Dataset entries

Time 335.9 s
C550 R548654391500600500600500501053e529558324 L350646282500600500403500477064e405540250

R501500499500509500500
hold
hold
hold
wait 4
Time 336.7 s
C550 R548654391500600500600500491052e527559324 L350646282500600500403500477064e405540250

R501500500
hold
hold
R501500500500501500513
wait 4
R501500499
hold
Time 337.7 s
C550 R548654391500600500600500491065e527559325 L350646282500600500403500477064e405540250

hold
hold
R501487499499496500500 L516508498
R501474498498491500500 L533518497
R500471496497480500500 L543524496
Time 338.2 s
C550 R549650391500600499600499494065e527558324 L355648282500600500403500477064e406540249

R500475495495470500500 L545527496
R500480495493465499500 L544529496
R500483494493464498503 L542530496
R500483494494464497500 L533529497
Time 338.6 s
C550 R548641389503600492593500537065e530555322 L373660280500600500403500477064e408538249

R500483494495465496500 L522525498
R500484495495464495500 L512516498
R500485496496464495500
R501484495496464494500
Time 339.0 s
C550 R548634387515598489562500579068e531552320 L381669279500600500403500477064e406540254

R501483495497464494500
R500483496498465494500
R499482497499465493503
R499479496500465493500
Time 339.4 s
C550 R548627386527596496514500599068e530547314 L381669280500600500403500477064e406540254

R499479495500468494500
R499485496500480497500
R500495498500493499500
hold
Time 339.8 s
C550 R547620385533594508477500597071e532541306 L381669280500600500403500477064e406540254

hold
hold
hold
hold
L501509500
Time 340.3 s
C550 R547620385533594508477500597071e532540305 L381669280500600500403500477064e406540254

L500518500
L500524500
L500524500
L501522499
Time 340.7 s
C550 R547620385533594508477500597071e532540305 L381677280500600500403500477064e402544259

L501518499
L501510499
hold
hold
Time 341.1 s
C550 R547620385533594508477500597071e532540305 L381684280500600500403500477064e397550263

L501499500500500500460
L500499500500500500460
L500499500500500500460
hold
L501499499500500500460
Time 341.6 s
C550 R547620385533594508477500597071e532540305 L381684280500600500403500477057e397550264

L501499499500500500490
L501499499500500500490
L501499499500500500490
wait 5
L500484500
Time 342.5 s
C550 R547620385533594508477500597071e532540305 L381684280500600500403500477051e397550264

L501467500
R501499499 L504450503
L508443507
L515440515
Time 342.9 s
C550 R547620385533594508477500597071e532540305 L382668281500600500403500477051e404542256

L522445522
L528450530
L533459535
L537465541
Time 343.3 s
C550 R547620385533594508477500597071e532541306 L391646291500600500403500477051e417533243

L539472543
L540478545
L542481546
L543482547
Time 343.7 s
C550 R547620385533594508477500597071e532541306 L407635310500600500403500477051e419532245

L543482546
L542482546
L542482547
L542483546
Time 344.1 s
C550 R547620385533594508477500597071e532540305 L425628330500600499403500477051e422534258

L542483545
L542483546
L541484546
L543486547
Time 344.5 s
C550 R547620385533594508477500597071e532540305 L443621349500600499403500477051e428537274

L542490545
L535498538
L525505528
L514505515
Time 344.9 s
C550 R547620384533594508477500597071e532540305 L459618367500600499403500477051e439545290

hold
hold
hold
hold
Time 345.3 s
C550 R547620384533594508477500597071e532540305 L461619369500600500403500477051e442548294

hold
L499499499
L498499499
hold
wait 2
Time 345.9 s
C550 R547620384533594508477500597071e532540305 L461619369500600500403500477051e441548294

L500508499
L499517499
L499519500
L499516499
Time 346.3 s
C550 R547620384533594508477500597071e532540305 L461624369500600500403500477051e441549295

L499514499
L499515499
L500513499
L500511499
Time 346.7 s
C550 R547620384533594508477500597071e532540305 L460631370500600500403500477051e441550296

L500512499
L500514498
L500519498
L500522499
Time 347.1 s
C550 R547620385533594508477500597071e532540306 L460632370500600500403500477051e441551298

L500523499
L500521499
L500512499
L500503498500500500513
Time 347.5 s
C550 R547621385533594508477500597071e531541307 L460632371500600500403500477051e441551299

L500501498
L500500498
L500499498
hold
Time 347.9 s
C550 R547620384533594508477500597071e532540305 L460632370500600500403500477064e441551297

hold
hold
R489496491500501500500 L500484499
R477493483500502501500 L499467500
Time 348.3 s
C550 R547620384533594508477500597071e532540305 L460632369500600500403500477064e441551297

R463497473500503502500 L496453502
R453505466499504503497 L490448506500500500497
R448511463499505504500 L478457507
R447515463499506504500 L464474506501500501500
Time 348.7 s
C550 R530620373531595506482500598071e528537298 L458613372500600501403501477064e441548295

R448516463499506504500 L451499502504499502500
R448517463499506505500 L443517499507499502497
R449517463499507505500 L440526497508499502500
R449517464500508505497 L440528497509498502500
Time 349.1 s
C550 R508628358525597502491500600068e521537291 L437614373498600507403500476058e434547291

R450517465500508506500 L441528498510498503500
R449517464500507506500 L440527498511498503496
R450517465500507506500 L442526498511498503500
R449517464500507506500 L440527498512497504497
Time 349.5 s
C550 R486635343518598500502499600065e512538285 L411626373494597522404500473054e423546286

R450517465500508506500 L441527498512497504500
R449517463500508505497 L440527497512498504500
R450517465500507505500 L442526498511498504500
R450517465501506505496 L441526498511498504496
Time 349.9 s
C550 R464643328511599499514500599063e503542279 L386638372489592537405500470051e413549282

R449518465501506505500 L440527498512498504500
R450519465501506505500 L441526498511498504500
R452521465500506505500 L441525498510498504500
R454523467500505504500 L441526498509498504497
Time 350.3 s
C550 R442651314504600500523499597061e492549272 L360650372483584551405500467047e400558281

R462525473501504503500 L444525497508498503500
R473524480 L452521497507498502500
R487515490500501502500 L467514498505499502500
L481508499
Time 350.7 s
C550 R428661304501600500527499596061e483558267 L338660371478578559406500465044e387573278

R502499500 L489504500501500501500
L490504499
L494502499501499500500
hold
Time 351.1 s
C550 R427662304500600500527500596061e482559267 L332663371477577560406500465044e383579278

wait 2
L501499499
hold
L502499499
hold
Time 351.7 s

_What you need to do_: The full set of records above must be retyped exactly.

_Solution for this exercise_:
Time 335.9 s
C550 R548654391500600500600500501053e529558324 L350646282500600500403500477064e405540250

R501500499500509500500
hold
hold
hold
wait 4
Time 336.7 s
C550 R548654391500600500600500491052e527559324 L350646282500600500403500477064e405540250

R501500500
hold
hold
R501500500500501500513
wait 4
R501500499
hold
Time 337.7 s
C550 R548654391500600500600500491065e527559325 L350646282500600500403500477064e405540250

hold
hold
R501487499499496500500 L516508498
R501474498498491500500 L533518497
R500471496497480500500 L543524496
Time 338.2 s
C550 R549650391500600499600499494065e527558324 L355648282500600500403500477064e406540249

R500475495495470500500 L545527496
R500480495493465499500 L544529496
R500483494493464498503 L542530496
R500483494494464497500 L533529497
Time 338.6 s
C550 R548641389503600492593500537065e530555322 L373660280500600500403500477064e408538249

R500483494495465496500 L522525498
R500484495495464495500 L512516498
R500485496496464495500
R501484495496464494500
Time 339.0 s
C550 R548634387515598489562500579068e531552320 L381669279500600500403500477064e406540254

R501483495497464494500
R500483496498465494500
R499482497499465493503
R499479496500465493500
Time 339.4 s
C550 R548627386527596496514500599068e530547314 L381669280500600500403500477064e406540254

R499479495500468494500
R499485496500480497500
R500495498500493499500
hold
Time 339.8 s
C550 R547620385533594508477500597071e532541306 L381669280500600500403500477064e406540254

hold
hold
hold
hold
L501509500
Time 340.3 s
C550 R547620385533594508477500597071e532540305 L381669280500600500403500477064e406540254

L500518500
L500524500
L500524500
L501522499
Time 340.7 s
C550 R547620385533594508477500597071e532540305 L381677280500600500403500477064e402544259

L501518499
L501510499
hold
hold
Time 341.1 s
C550 R547620385533594508477500597071e532540305 L381684280500600500403500477064e397550263

L501499500500500500460
L500499500500500500460
L500499500500500500460
hold
L501499499500500500460
Time 341.6 s
C550 R547620385533594508477500597071e532540305 L381684280500600500403500477057e397550264

L501499499500500500490
L501499499500500500490
L501499499500500500490
wait 5
L500484500
Time 342.5 s
C550 R547620385533594508477500597071e532540305 L381684280500600500403500477051e397550264

L501467500
R501499499 L504450503
L508443507
L515440515
Time 342.9 s
C550 R547620385533594508477500597071e532540305 L382668281500600500403500477051e404542256

L522445522
L528450530
L533459535
L537465541
Time 343.3 s
C550 R547620385533594508477500597071e532541306 L391646291500600500403500477051e417533243

L539472543
L540478545
L542481546
L543482547
Time 343.7 s
C550 R547620385533594508477500597071e532541306 L407635310500600500403500477051e419532245

L543482546
L542482546
L542482547
L542483546
Time 344.1 s
C550 R547620385533594508477500597071e532540305 L425628330500600499403500477051e422534258

L542483545
L542483546
L541484546
L543486547
Time 344.5 s
C550 R547620385533594508477500597071e532540305 L443621349500600499403500477051e428537274

L542490545
L535498538
L525505528
L514505515
Time 344.9 s
C550 R547620384533594508477500597071e532540305 L459618367500600499403500477051e439545290

hold
hold
hold
hold
Time 345.3 s
C550 R547620384533594508477500597071e532540305 L461619369500600500403500477051e442548294

hold
L499499499
L498499499
hold
wait 2
Time 345.9 s
C550 R547620384533594508477500597071e532540305 L461619369500600500403500477051e441548294

L500508499
L499517499
L499519500
L499516499
Time 346.3 s
C550 R547620384533594508477500597071e532540305 L461624369500600500403500477051e441549295

L499514499
L499515499
L500513499
L500511499
Time 346.7 s
C550 R547620384533594508477500597071e532540305 L460631370500600500403500477051e441550296

L500512499
L500514498
L500519498
L500522499
Time 347.1 s
C550 R547620385533594508477500597071e532540306 L460632370500600500403500477051e441551298

L500523499
L500521499
L500512499
L500503498500500500513
Time 347.5 s
C550 R547621385533594508477500597071e531541307 L460632371500600500403500477051e441551299

L500501498
L500500498
L500499498
hold
Time 347.9 s
C550 R547620384533594508477500597071e532540305 L460632370500600500403500477064e441551297

hold
hold
R489496491500501500500 L500484499
R477493483500502501500 L499467500
Time 348.3 s
C550 R547620384533594508477500597071e532540305 L460632369500600500403500477064e441551297

R463497473500503502500 L496453502
R453505466499504503497 L490448506500500500497
R448511463499505504500 L478457507
R447515463499506504500 L464474506501500501500
Time 348.7 s
C550 R530620373531595506482500598071e528537298 L458613372500600501403501477064e441548295

R448516463499506504500 L451499502504499502500
R448517463499506505500 L443517499507499502497
R449517463499507505500 L440526497508499502500
R449517464500508505497 L440528497509498502500
Time 349.1 s
C550 R508628358525597502491500600068e521537291 L437614373498600507403500476058e434547291

R450517465500508506500 L441528498510498503500
R449517464500507506500 L440527498511498503496
R450517465500507506500 L442526498511498503500
R449517464500507506500 L440527498512497504497
Time 349.5 s
C550 R486635343518598500502499600065e512538285 L411626373494597522404500473054e423546286

R450517465500508506500 L441527498512497504500
R449517463500508505497 L440527497512498504500
R450517465500507505500 L442526498511498504500
R450517465501506505496 L441526498511498504496
Time 349.9 s
C550 R464643328511599499514500599063e503542279 L386638372489592537405500470051e413549282

R449518465501506505500 L440527498512498504500
R450519465501506505500 L441526498511498504500
R452521465500506505500 L441525498510498504500
R454523467500505504500 L441526498509498504497
Time 350.3 s
C550 R442651314504600500523499597061e492549272 L360650372483584551405500467047e400558281

R462525473501504503500 L444525497508498503500
R473524480 L452521497507498502500
R487515490500501502500 L467514498505499502500
L481508499
Time 350.7 s
C550 R428661304501600500527499596061e483558267 L338660371478578559406500465044e387573278

R502499500 L489504500501500501500
L490504499
L494502499501499500500
hold
Time 351.1 s
C550 R427662304500600500527500596061e482559267 L332663371477577560406500465044e383579278

wait 2
L501499499
hold
L502499499
hold
Time 351.7 s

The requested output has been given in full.